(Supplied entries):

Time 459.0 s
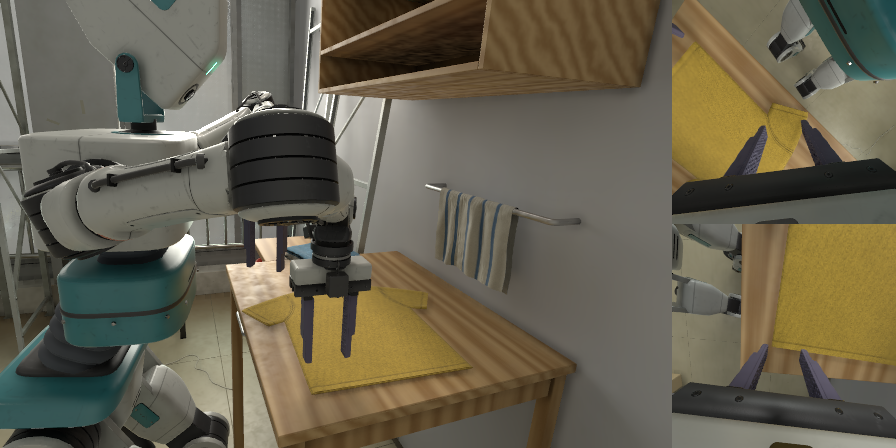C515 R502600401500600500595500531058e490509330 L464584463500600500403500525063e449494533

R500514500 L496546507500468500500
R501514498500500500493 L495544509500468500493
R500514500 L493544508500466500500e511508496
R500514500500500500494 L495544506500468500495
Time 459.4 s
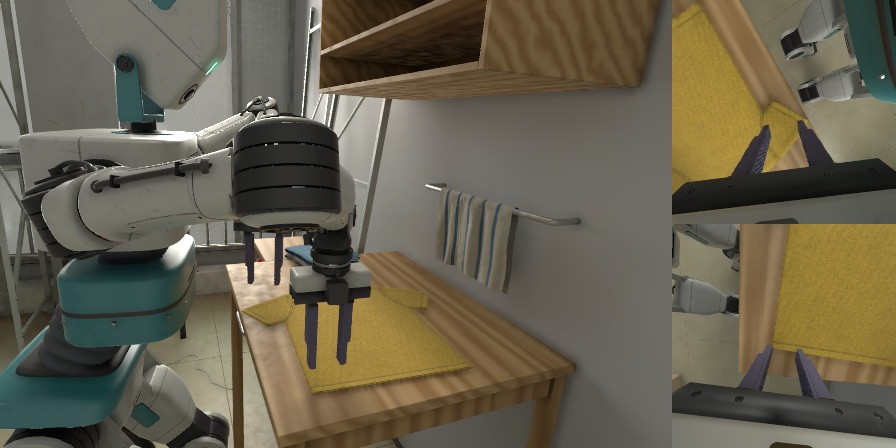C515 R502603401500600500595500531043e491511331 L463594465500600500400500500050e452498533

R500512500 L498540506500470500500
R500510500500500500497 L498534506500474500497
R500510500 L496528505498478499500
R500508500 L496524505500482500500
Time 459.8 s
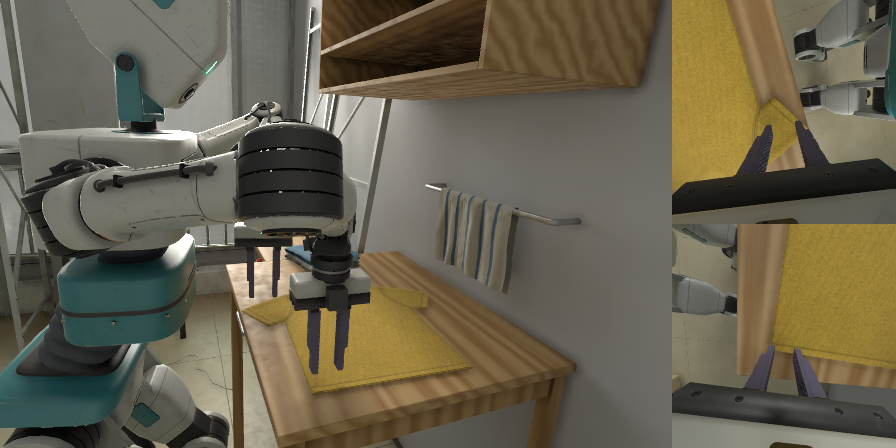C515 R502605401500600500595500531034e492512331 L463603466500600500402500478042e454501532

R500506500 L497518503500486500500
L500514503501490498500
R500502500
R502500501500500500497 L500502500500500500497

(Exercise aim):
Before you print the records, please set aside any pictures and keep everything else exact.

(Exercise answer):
Time 459.0 s
C515 R502600401500600500595500531058e490509330 L464584463500600500403500525063e449494533

R500514500 L496546507500468500500
R501514498500500500493 L495544509500468500493
R500514500 L493544508500466500500e511508496
R500514500500500500494 L495544506500468500495
Time 459.4 s
C515 R502603401500600500595500531043e491511331 L463594465500600500400500500050e452498533

R500512500 L498540506500470500500
R500510500500500500497 L498534506500474500497
R500510500 L496528505498478499500
R500508500 L496524505500482500500
Time 459.8 s
C515 R502605401500600500595500531034e492512331 L463603466500600500402500478042e454501532

R500506500 L497518503500486500500
L500514503501490498500
R500502500
R502500501500500500497 L500502500500500500497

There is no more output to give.